In many societies, there are also marked differences in the distribution of wealth. Wealth may include land, livestock, buildings, money and many other forms of property owned by individuals or social groups. Societies are marked by inequalities. Societies may differ in the degree of inequalities and nature of stratification.
Social Stratification Functions/Examples
Structural functionalists argue that social inequality plays a vital role in the smooth operation of a society. The Davis-Moore thesis states that social stratification has beneficial consequences for the operation of society. Davis and Moore argue that the most difficult jobs in any society are the most necessary and require the highest rewards and compensation to sufficiently motivate individuals to fill them. Certain jobs, like mowing grass or cleaning toilets, can be performed by almost anyone, while other jobs, such as performing brain surgery, are difficult and require the most talented people to perform them.
In order to lure the most talented people away from less important work, a society must offer those people rewards and incentives. Davis and Moore further claim that any society can be equal, but only to the extent that people are willing to let anyone perform any job. This would also require that even those who do their job poorly are rewarded equally. What would be the incentive for people to do their best if everyone was rewarded equally?

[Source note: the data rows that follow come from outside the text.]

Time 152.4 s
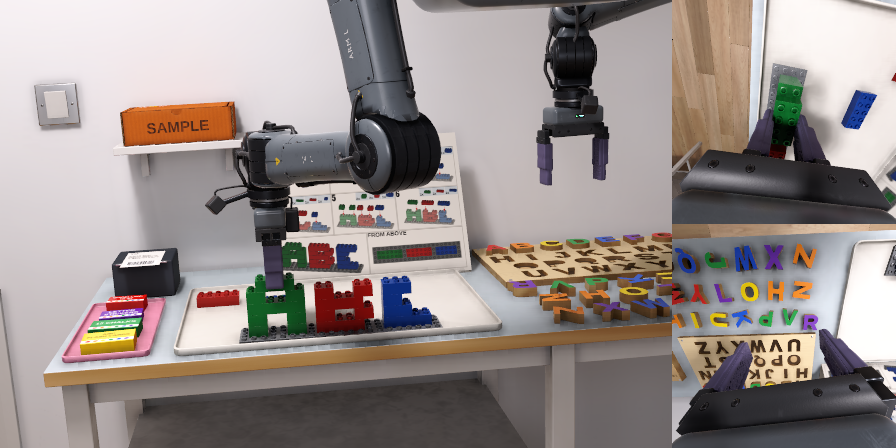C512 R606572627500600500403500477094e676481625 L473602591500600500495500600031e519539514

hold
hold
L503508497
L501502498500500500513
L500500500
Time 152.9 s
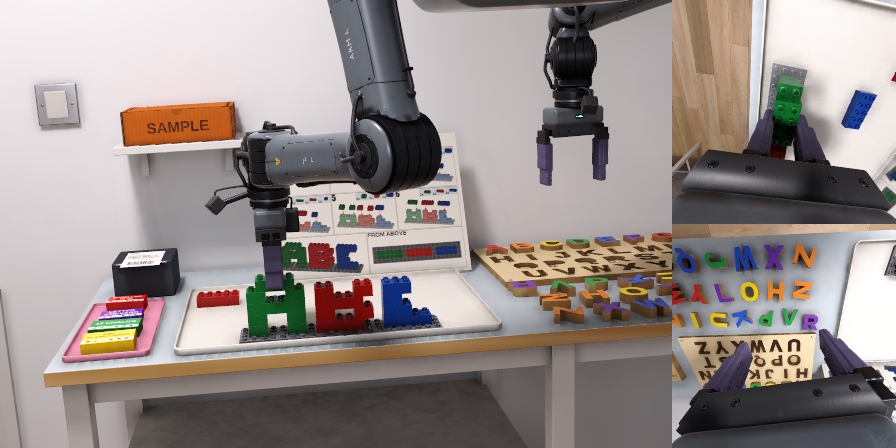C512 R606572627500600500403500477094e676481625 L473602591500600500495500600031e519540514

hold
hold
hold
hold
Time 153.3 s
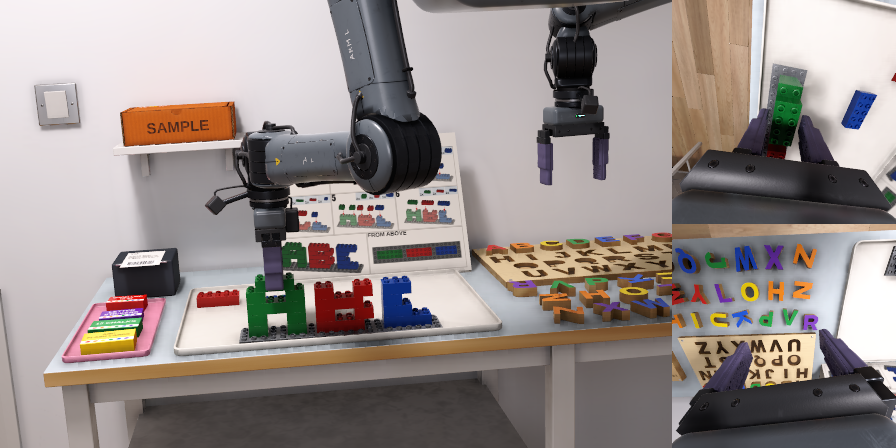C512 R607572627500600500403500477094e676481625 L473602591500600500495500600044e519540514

The status of people is often determined by how society is stratified – the basis of which can include;
Wealth and income – This is the most common basis of stratification
Religion (e.g. the caste system in India)
The stratification of society is also based upon either an open or closed, system.
Status is achieved through merit and effort. This is sometimes known as a meritocracy. The UK is a relatively open society, although disadvantaged groups within society face a glass ceiling.
Status is ascribed, rather than achieved. Ascribed status can be based upon several factors, such as family background (e.g. the feudal system consists of landowners and serfs). Political factors may also play a role (e.g. societies organized on the basis of communism), as an ethnicity (e.g. the former apartheid regime in South Africa) and religion.